SYDNEY (Reuters) – New Zealand’s economy rebounded sharply last quarter as a lifting of coronavirus restrictions and the return of tourists helped it dodge recession, though it may be a last hurrah for strong growth as surging interest rates steamroll demand.
Official data out on Thursday showed gross domestic product (GDP) rose 1.7% in the June quarter, beating forecasts of a 1.0% gain and a timely recovery from the first quarter’s 0.2% drop.
Annual growth slowed to just 0.4%, but that was biased down by the timing of various lockdowns and the main message was one of an economy running with scant spare capacity and soaring cost pressures.
The Reserve Bank of New Zealand (RBNZ) has already lifted interest rates by an eye-watering 275 basis points to 3.0% and believes it will have to get to at least 4.0% to slow demand enough to contain inflation.
Markets have almost fully priced in further hikes to 4.25% given consumer price inflation hit a three-decade peak of 7.3% in the June quarter and the labour market remains drum-tight.
The opening of the country’s borders only added to demand as tourist spending jumped 157% from the first quarter.
“Households and international visitors spent more on transport, accommodation, eating out, and sports and recreational activities,” said Stats NZ’s industry and production senior manager Ruvani Ratnayake.
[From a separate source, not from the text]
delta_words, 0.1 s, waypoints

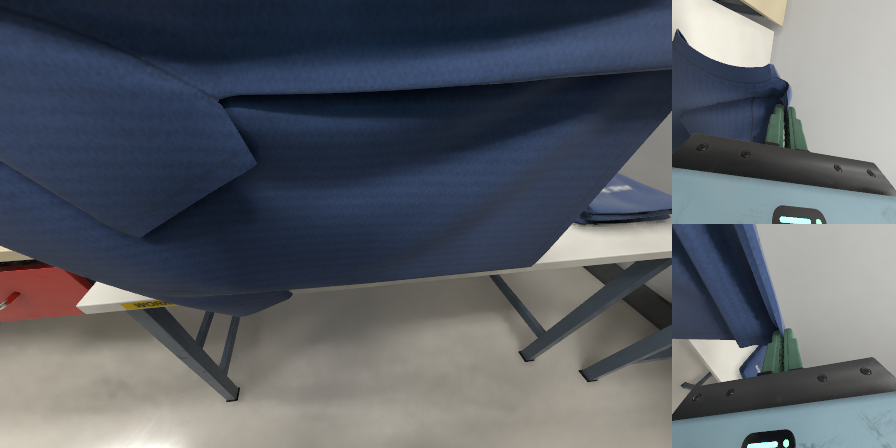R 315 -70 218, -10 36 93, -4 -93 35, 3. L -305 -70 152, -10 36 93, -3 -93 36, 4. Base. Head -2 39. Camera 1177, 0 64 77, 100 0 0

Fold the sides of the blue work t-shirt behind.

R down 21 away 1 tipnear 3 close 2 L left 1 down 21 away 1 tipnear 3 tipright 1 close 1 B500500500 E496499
All the growth was concentrated in the services sector with household spending on goods actually falling in the June quarter. That helped lift the expenditure measure of GDP by a brisk 2.1% for the quarter.
Price measures in the GDP report were also hot with inflation for business investment, house construction and the like running at 6.4% in the year to June.
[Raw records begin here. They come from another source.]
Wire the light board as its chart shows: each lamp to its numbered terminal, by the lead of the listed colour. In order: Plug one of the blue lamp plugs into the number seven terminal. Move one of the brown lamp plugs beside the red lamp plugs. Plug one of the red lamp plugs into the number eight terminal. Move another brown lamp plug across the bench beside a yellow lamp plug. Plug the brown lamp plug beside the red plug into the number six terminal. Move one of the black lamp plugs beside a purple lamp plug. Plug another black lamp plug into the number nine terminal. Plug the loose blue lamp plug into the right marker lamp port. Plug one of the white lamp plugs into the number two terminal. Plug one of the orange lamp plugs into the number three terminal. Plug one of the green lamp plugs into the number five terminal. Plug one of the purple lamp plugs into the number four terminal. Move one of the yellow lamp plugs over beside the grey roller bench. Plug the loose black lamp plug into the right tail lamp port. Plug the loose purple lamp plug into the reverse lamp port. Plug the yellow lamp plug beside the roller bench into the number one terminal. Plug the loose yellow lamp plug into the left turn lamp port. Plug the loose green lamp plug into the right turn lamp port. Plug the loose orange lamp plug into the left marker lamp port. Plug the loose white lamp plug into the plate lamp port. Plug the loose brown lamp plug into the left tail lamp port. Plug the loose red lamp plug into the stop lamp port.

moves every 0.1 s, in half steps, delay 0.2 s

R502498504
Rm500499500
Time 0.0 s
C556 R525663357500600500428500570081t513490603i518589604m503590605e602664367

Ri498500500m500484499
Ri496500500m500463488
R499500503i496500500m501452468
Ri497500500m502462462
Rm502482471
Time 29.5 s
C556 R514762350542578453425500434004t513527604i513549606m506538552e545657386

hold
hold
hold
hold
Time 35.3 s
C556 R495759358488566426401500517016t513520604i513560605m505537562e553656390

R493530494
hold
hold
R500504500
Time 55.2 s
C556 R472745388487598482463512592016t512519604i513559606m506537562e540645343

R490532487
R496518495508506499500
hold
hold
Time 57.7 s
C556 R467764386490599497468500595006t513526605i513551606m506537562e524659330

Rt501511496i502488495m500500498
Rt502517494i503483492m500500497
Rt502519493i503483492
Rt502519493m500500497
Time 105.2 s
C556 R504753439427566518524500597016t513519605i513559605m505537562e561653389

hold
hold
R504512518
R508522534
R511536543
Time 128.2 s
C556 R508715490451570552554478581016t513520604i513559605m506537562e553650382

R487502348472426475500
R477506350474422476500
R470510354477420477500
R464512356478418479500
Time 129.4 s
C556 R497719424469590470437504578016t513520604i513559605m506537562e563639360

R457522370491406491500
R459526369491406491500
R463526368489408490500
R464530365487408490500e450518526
While petrol prices have pulled back in the last couple of months, food prices have shot higher amid poor growing conditions and rising production costs.
The government’s measure of food prices climbed 8.3% in the year to August, the biggest increase in 13 years.
One price that is falling is for houses, as higher borrowing costs burst the huge bubble that grew during the pandemic, sending values down 6% in August from a year earlier.
“Importantly, the downturn in the housing market signals a period of broader softness in household demand,” said Michael Gordon, acting chief economist for NZ at Westpac.
“As signs of softening in demand become increasingly evident, we expect that the RBNZ will become increasingly comfortable that the tightening in monetary policy is having the desired dampening impact.”